- Born: April 23, 1916 New York City
- Died: December 21, 1982 (aged 66)
- Education: Ethical Culture Fieldston School, Radcliffe College, New York University
- Known for: Worked on the mass production of penicillin.
- Scientific career
- Fields: Chemistry
- Institutions: Federal laboratories in Indiana, Pennsylvania, and Illinois during World War II; U. S. Department of Agriculture; Atomic Energy Commission

= Sinah Estelle Kelley =

American chemist (1916–1982)

Sinah Estelle Kelley (April 23, 1916 - December 21, 1982) was an American chemist who worked on the mass production of penicillin.

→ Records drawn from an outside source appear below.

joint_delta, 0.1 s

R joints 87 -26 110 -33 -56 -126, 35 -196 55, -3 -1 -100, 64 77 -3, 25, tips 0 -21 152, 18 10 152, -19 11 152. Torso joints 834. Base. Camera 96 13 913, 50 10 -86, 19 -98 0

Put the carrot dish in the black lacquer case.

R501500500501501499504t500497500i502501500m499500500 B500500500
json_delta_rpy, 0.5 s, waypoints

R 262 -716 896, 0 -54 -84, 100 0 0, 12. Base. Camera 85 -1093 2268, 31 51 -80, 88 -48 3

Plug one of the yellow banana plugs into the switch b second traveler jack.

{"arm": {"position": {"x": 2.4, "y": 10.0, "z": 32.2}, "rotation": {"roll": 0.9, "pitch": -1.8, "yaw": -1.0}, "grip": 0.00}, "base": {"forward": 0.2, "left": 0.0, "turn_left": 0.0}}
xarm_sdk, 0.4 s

==Early life and education==
Sinah Estelle Kelley was born in New York City in 1916. Her father was the managing editor (1922-1934) of the New York Amsterdam News, William Melvin Kelley Sr., and her mother was Gladys Caution Kelley, a probation officer. Her much younger brother (from her father's second marriage) is author William M. Kelley Jr.

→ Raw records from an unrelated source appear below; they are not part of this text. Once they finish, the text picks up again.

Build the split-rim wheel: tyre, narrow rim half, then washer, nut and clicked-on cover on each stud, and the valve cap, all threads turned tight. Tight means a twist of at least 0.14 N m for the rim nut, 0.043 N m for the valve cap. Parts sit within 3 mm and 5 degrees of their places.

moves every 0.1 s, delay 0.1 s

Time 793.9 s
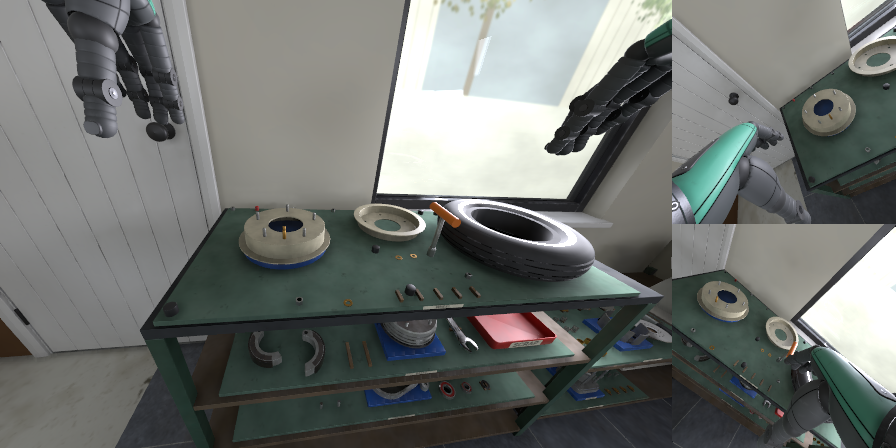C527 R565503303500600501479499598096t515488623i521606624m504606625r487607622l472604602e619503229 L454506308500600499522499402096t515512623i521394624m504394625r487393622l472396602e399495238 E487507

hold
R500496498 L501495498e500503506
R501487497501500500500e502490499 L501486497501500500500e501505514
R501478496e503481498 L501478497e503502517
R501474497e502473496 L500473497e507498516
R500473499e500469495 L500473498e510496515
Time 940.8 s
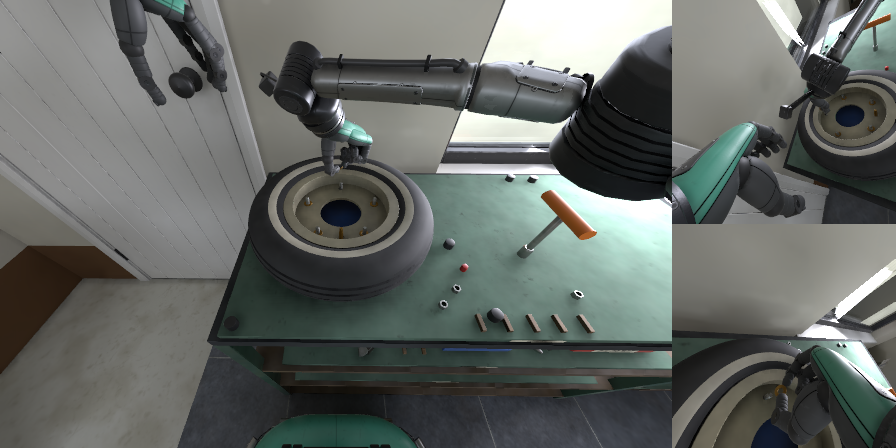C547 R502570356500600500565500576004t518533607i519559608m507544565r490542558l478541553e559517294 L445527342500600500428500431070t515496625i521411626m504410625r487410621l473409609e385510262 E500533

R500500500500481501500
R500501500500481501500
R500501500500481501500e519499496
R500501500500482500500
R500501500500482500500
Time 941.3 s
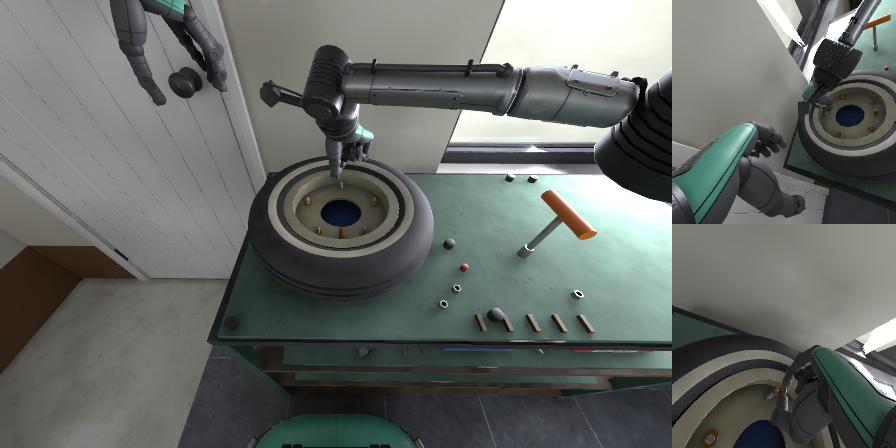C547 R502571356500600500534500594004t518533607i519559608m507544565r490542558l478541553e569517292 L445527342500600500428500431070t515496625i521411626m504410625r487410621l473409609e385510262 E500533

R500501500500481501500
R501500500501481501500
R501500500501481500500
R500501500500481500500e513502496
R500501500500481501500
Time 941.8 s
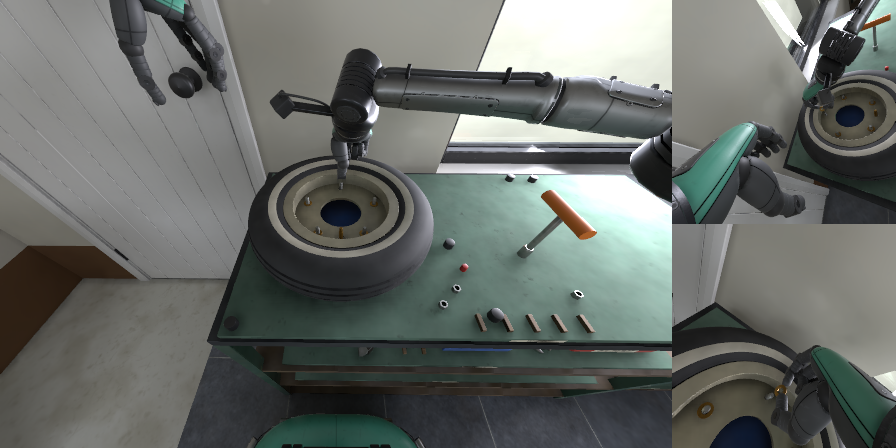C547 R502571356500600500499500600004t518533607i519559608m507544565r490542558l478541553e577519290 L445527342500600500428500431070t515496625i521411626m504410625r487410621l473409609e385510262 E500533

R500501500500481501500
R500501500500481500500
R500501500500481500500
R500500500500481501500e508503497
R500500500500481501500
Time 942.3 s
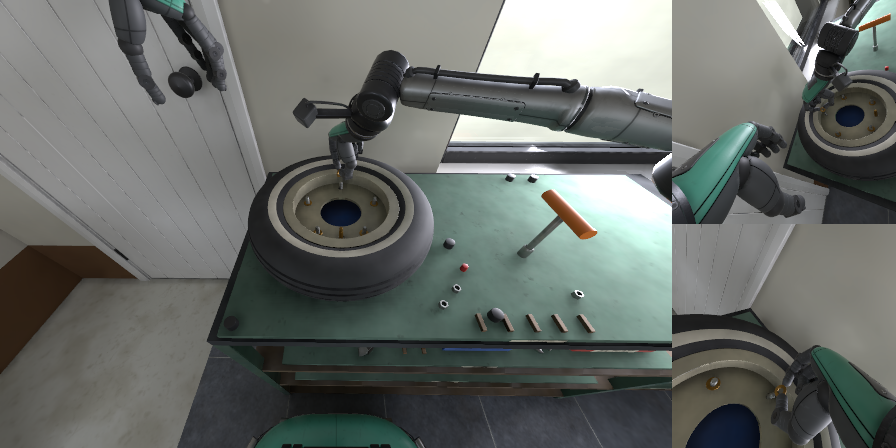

Kelley attended the Ethical Culture Fieldston School of New York City, and was a 1934 graduate of the high school there. Kelley began her scientific studies at Radcliffe College, under organic chemistry professor Louis Fieser, and during summer internships at Harlem Hospital.

==Career==
After graduating from Radcliffe in 1938, Sinah Kelley took some graduate courses at New York University, and worked at federal laboratories in Indiana, Pennsylvania, and Illinois during World War II. She stayed in Peoria, Illinois, after the war, with a team working on the mass production of penicillin for the U. S. Department of Agriculture. More specifically, she worked in the lab as part of the Fermentation Division, where she performed chemical analyses on sugar and other products of fermentation. Though Kelley did not hold an advanced degree, she was listed an author on several scientific papers from this group, with titles such as "Production of Fumaric Acid by Rhizopus arrhizus" (1959) and "Production of Itaconic Acid by Aspergillus terreus in 20-Liter Fermentors" (1952).

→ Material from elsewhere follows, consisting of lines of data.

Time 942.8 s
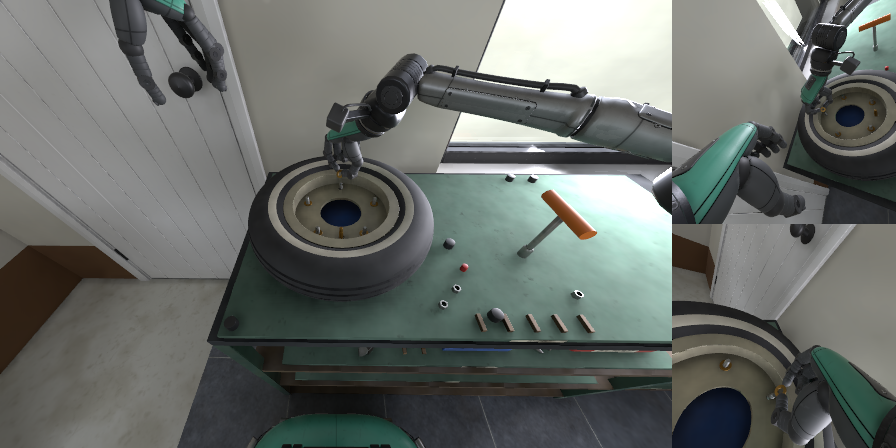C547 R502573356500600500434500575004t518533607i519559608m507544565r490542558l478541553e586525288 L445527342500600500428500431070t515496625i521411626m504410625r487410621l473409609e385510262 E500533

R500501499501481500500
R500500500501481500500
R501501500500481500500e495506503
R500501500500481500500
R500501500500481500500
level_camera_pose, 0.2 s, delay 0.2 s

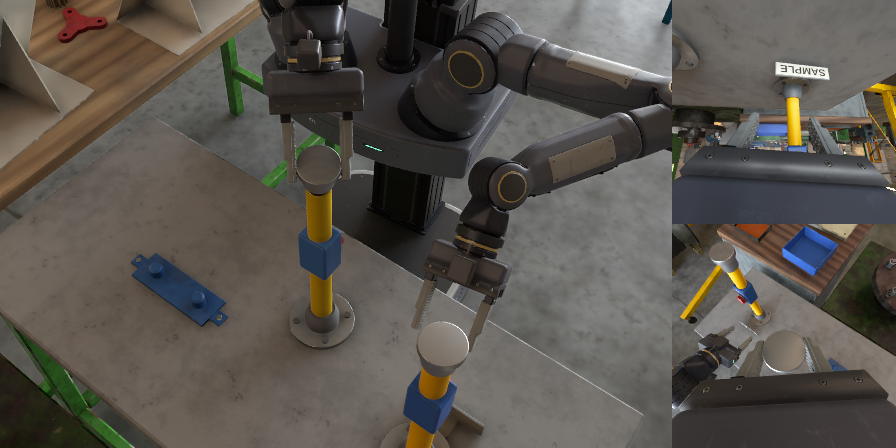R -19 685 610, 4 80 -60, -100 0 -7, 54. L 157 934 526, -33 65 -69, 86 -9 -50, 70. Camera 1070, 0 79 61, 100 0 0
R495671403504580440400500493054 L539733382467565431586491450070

In 1958, she returned to New York to work on the effects of strontium 90, working with how to stabilize it with flame photometry at an Atomic Energy Commission laboratory. She retired from that work in the 1970s.

==Personal life and legacy==
While she lived in Peoria, Kelley was the only African-American member of the Mayor's Interracial Committee. Sinah Estelle Kelley died in 1982, age 66. Her papers are part of the William Melvin Kelley Family Papers, at Emory University.